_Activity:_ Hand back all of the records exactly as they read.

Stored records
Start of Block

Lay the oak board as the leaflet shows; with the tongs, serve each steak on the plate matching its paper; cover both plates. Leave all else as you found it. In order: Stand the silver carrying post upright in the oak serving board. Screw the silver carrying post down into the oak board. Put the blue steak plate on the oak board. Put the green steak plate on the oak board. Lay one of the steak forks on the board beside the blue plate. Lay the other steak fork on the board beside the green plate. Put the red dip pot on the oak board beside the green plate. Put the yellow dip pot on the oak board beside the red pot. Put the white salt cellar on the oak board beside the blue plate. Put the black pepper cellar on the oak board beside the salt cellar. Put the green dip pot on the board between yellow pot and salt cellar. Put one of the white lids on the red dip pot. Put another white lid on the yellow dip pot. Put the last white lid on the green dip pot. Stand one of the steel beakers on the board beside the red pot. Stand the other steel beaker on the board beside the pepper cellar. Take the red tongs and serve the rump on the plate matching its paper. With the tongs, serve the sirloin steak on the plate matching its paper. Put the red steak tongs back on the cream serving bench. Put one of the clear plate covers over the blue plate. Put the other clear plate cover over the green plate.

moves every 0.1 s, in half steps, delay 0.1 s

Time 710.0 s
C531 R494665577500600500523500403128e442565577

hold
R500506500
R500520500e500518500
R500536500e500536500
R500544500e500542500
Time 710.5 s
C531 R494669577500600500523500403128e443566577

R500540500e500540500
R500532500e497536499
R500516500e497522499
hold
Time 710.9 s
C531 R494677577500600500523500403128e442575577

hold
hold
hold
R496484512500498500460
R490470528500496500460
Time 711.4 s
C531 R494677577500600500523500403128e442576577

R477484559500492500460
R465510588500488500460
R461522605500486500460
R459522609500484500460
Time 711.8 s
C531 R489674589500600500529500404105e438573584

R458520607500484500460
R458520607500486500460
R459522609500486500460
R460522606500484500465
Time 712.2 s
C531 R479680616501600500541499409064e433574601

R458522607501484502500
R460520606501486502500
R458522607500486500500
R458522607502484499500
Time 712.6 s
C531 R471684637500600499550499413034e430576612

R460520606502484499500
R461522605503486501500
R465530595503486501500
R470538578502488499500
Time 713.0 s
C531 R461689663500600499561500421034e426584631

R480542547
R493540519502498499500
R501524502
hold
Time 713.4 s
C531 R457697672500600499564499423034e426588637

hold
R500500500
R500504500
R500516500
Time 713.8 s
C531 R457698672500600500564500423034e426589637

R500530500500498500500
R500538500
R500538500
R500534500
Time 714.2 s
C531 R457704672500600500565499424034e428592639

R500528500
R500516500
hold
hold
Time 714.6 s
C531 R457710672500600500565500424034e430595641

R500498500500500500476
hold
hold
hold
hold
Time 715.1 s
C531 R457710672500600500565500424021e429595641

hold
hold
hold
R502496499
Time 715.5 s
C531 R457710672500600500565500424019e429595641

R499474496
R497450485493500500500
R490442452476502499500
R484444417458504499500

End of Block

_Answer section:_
Lay the oak board as the leaflet shows; with the tongs, serve each steak on the plate matching its paper; cover both plates. Leave all else as you found it. In order: Stand the silver carrying post upright in the oak serving board. Screw the silver carrying post down into the oak board. Put the blue steak plate on the oak board. Put the green steak plate on the oak board. Lay one of the steak forks on the board beside the blue plate. Lay the other steak fork on the board beside the green plate. Put the red dip pot on the oak board beside the green plate. Put the yellow dip pot on the oak board beside the red pot. Put the white salt cellar on the oak board beside the blue plate. Put the black pepper cellar on the oak board beside the salt cellar. Put the green dip pot on the board between yellow pot and salt cellar. Put one of the white lids on the red dip pot. Put another white lid on the yellow dip pot. Put the last white lid on the green dip pot. Stand one of the steel beakers on the board beside the red pot. Stand the other steel beaker on the board beside the pepper cellar. Take the red tongs and serve the rump on the plate matching its paper. With the tongs, serve the sirloin steak on the plate matching its paper. Put the red steak tongs back on the cream serving bench. Put one of the clear plate covers over the blue plate. Put the other clear plate cover over the green plate.

moves every 0.1 s, in half steps, delay 0.1 s

Time 710.0 s
C531 R494665577500600500523500403128e442565577

hold
R500506500
R500520500e500518500
R500536500e500536500
R500544500e500542500
Time 710.5 s
C531 R494669577500600500523500403128e443566577

R500540500e500540500
R500532500e497536499
R500516500e497522499
hold
Time 710.9 s
C531 R494677577500600500523500403128e442575577

hold
hold
hold
R496484512500498500460
R490470528500496500460
Time 711.4 s
C531 R494677577500600500523500403128e442576577

R477484559500492500460
R465510588500488500460
R461522605500486500460
R459522609500484500460
Time 711.8 s
C531 R489674589500600500529500404105e438573584

R458520607500484500460
R458520607500486500460
R459522609500486500460
R460522606500484500465
Time 712.2 s
C531 R479680616501600500541499409064e433574601

R458522607501484502500
R460520606501486502500
R458522607500486500500
R458522607502484499500
Time 712.6 s
C531 R471684637500600499550499413034e430576612

R460520606502484499500
R461522605503486501500
R465530595503486501500
R470538578502488499500
Time 713.0 s
C531 R461689663500600499561500421034e426584631

R480542547
R493540519502498499500
R501524502
hold
Time 713.4 s
C531 R457697672500600499564499423034e426588637

hold
R500500500
R500504500
R500516500
Time 713.8 s
C531 R457698672500600500564500423034e426589637

R500530500500498500500
R500538500
R500538500
R500534500
Time 714.2 s
C531 R457704672500600500565499424034e428592639

R500528500
R500516500
hold
hold
Time 714.6 s
C531 R457710672500600500565500424034e430595641

R500498500500500500476
hold
hold
hold
hold
Time 715.1 s
C531 R457710672500600500565500424021e429595641

hold
hold
hold
R502496499
Time 715.5 s
C531 R457710672500600500565500424019e429595641

R499474496
R497450485493500500500
R490442452476502499500
R484444417458504499500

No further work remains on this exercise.